Demographic inference and molecular dating
The marked genetic divergence of the UCSD juncos with respect to neighboring populations documented to date (Fudickar et al. 2017; Rasner et al. 2004), has been considered to be the result of the founder event in the 1980’s and the novel selective forces associated with the newly colonized habitat. Alternatively, UCSD juncos may derive from a population that diverged elsewhere over a longer period before colonizing UCSD. The effect of a potential founder event just ca. 30 generations ago on the pattern of genetic variation observed in UCSD juncos needs to be confirmed, as the population could potentially be part of a larger population, so that no actual reduction in effective population size took place upon the colonization of the campus. To explore these competing hypotheses, we performed model comparison under the likelihood framework developed in fastSIMCOAL2 (Excoffier et al. 2013). Even though methods based on SFS for demographic inference using low density genomic data have been successfully applied to systems at comparable temporal scales (e.g. McCoy et al. 2014; Sendell-Price et al. 2020), GBS data have limitations when attempting to infer demographic events that took place just a few generations ago (Beichman et al. 2018). In an attempt to account for this, we implemented a general model that was as simple as possible, with a single cladogenetic event, and setting narrow bounds around splitting times for the different hypotheses to be tested. Fortunately, we had an approximate estimate of the current census size of the UCSD population, which was used to inform the models.

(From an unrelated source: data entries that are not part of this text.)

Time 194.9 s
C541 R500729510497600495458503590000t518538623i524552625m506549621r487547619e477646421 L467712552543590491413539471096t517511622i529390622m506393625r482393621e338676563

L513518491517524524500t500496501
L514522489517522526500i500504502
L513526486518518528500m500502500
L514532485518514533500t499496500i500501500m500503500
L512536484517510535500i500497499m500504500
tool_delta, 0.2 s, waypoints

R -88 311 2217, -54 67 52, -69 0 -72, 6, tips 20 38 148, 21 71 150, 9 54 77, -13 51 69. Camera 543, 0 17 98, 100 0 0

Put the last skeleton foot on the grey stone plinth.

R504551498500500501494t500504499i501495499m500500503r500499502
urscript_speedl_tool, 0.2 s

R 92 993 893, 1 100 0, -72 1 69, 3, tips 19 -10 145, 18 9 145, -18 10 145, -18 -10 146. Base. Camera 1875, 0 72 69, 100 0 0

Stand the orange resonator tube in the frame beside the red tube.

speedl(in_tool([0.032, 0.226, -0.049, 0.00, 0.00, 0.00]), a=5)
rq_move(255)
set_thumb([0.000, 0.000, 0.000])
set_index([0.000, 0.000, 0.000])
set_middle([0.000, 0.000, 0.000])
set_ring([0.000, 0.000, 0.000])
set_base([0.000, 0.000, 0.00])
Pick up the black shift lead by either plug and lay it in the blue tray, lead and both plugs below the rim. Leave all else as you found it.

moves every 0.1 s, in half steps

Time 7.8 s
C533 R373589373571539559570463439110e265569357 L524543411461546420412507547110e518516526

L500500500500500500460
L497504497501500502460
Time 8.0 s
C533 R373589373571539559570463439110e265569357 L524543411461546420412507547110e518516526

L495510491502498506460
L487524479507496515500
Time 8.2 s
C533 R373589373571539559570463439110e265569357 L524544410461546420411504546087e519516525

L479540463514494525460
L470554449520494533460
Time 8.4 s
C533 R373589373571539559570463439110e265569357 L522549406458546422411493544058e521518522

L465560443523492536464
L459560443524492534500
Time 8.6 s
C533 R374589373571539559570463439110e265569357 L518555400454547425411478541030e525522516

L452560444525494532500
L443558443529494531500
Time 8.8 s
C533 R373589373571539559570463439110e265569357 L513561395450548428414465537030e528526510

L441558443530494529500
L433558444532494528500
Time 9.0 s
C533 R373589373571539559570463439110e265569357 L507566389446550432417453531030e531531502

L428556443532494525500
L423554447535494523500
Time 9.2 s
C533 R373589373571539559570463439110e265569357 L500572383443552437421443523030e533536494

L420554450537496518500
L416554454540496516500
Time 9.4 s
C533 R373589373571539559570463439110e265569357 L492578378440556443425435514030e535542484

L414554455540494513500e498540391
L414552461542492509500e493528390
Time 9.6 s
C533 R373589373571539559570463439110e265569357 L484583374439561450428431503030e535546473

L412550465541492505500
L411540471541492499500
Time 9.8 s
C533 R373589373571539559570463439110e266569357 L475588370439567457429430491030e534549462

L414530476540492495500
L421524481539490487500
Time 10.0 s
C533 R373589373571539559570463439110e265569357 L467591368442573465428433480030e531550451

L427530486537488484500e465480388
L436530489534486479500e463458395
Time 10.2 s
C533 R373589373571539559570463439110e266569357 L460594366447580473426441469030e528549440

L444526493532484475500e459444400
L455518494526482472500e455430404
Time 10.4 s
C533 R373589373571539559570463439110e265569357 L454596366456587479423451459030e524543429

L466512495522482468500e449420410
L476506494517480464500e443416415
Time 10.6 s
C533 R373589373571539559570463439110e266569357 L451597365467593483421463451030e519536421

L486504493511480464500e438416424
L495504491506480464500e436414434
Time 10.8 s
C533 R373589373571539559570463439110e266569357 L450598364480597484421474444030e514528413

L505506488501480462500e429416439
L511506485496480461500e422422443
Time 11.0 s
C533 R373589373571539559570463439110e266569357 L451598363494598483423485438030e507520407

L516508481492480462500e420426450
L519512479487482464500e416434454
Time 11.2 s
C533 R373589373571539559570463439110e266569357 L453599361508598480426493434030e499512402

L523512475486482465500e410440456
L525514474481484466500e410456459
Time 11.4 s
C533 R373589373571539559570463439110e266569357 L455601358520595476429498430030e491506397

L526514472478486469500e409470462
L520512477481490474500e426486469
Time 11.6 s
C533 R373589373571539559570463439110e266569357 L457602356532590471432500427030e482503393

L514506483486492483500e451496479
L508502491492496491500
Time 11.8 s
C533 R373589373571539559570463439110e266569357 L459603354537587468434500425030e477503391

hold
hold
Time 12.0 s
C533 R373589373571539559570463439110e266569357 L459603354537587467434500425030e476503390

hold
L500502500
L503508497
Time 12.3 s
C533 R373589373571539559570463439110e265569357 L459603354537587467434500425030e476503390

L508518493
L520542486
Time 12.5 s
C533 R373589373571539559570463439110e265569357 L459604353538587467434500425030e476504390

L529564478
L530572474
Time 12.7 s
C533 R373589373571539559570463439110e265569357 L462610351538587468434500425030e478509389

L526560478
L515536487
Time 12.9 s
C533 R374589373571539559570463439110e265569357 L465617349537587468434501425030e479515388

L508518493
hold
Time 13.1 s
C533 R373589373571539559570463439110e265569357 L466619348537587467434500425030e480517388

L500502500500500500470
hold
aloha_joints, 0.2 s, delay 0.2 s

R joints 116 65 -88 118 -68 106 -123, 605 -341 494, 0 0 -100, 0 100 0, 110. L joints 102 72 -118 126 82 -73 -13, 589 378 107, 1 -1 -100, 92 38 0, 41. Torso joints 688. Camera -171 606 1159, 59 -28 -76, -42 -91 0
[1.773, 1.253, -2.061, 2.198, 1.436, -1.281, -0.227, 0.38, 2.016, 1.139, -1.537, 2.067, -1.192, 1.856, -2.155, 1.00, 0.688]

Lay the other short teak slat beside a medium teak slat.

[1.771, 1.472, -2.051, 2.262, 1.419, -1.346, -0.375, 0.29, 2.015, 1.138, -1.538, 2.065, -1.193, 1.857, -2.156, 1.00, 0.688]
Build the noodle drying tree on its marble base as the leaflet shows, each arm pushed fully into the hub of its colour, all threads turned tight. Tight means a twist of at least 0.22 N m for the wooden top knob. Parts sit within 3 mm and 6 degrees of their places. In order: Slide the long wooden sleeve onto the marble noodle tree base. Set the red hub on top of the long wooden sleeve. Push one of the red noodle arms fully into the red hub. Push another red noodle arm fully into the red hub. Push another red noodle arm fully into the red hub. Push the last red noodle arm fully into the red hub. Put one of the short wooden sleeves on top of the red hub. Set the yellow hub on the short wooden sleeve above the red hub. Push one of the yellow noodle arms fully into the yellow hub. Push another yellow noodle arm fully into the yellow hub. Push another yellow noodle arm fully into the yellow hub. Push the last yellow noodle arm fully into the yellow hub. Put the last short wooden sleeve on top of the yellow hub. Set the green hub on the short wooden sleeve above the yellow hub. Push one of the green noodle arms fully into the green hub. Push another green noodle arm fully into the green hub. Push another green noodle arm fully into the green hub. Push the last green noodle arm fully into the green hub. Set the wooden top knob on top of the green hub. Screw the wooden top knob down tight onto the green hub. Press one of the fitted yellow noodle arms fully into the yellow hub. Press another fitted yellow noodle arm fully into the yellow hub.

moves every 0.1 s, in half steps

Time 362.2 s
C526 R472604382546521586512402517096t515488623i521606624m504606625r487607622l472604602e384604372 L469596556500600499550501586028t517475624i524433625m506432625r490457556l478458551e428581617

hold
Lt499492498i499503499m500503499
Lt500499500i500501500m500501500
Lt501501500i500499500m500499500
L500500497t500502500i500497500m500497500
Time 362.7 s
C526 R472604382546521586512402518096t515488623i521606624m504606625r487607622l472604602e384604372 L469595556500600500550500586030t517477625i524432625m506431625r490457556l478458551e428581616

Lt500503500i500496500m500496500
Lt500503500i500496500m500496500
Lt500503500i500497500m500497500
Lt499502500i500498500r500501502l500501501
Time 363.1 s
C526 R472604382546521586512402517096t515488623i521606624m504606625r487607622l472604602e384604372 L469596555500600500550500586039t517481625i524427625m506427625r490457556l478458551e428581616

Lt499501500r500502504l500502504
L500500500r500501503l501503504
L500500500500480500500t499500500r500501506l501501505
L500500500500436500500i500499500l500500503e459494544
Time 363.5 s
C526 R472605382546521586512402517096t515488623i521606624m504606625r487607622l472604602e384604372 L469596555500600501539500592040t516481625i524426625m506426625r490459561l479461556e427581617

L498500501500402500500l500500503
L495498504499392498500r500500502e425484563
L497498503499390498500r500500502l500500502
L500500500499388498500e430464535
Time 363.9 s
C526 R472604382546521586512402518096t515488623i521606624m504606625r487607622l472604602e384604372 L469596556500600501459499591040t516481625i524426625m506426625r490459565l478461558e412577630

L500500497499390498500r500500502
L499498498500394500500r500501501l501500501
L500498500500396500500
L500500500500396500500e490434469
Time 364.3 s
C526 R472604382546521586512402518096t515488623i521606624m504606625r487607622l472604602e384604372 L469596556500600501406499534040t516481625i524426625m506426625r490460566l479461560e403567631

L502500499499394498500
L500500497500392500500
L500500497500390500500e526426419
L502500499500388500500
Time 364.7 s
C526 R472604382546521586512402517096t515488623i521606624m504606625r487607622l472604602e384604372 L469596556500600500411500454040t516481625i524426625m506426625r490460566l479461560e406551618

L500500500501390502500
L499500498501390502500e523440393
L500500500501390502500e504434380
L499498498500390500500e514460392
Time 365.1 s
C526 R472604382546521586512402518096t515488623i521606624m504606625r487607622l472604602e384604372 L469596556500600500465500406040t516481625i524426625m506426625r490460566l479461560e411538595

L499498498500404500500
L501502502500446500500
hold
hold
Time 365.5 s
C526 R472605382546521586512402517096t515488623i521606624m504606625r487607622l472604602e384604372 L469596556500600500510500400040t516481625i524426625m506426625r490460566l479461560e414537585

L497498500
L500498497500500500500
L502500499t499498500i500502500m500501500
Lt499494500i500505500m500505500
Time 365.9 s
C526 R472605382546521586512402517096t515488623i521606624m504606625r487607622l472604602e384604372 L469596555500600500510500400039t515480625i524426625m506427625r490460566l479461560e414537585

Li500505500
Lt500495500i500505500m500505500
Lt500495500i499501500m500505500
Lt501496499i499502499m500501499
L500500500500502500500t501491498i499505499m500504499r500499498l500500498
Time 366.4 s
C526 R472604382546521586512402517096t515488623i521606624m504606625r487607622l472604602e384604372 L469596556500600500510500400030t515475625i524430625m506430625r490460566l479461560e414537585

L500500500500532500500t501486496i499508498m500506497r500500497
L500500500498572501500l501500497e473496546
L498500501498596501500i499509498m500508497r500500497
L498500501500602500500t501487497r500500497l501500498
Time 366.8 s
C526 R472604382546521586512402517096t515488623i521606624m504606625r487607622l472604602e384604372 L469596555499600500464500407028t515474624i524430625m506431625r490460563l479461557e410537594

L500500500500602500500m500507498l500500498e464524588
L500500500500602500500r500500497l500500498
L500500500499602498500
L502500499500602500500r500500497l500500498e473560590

We established two temporal ranges (recent = 20-60 generations ago; and postglacial = 4,000 – 12,000 generations ago; generation time = 1.5 years) for two potential demographic events (population split from source lineage with or without a founder event) resulting in four possible models to compare: recent population split following a founder event (Fig. 2A); postglacial population split followed by a recent founder event (Fig. 2B); recent population split without a founder event (Fig. 2C); and postglacial population split without a founder event (Fig. 2D). In addition, two different gene migration scenarios were implemented: a ‘strict isolation’ scenario with migration rates set to zero; and an ‘isolation with migration’ scenario where migration rates can vary freely. The current effective size of the UCSD population (Pop. Size 1 in Fig. 2) was estimated within a range of 35 to 280 individuals based on previous direct censuses (Atwell et al. 2014; Fudickaret al. 2017) in scenarios A and B, while it was allowed to vary in models C and D. The number of colonizers in scenarios A and B was set to vary between 2 and 280. Mutation rate was fixed at 2.21x10-9 in all the cases (Nam et al. 2010; Smeds et al. 2016), and a generation time of 1.5 years was assumed to calibrate parameters and estimate divergence times. The likelihood of each of the final eight models was estimated with fastSIMCOAL2 along with the time of population splitting, the current and ancestral effective population sizes, and the gene migration rates in those models where they were implemented.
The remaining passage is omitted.